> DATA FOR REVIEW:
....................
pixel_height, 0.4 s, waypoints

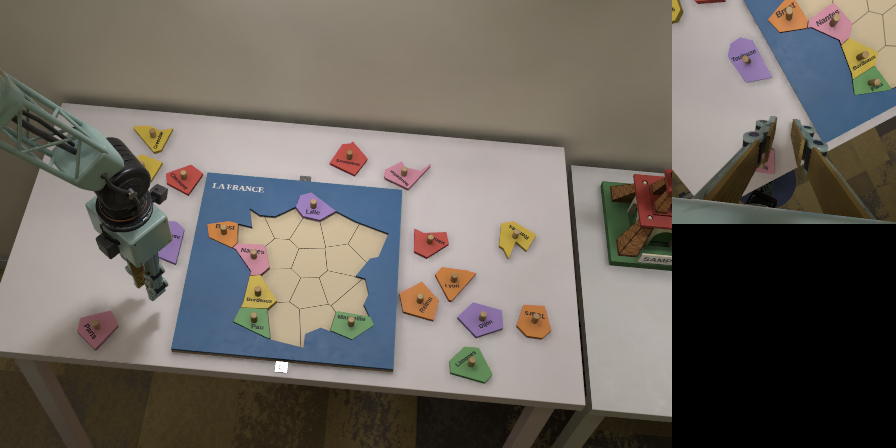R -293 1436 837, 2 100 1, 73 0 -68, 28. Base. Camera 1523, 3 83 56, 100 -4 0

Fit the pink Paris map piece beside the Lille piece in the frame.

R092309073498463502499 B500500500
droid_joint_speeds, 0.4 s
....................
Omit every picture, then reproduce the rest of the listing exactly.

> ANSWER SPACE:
pixel_height, 0.4 s, waypoints

R -293 1436 837, 2 100 1, 73 0 -68, 28. Base. Camera 1523, 3 83 56, 100 -4 0

Fit the pink Paris map piece beside the Lille piece in the frame.

R092309073498463502499 B500500500
droid_joint_speeds, 0.4 s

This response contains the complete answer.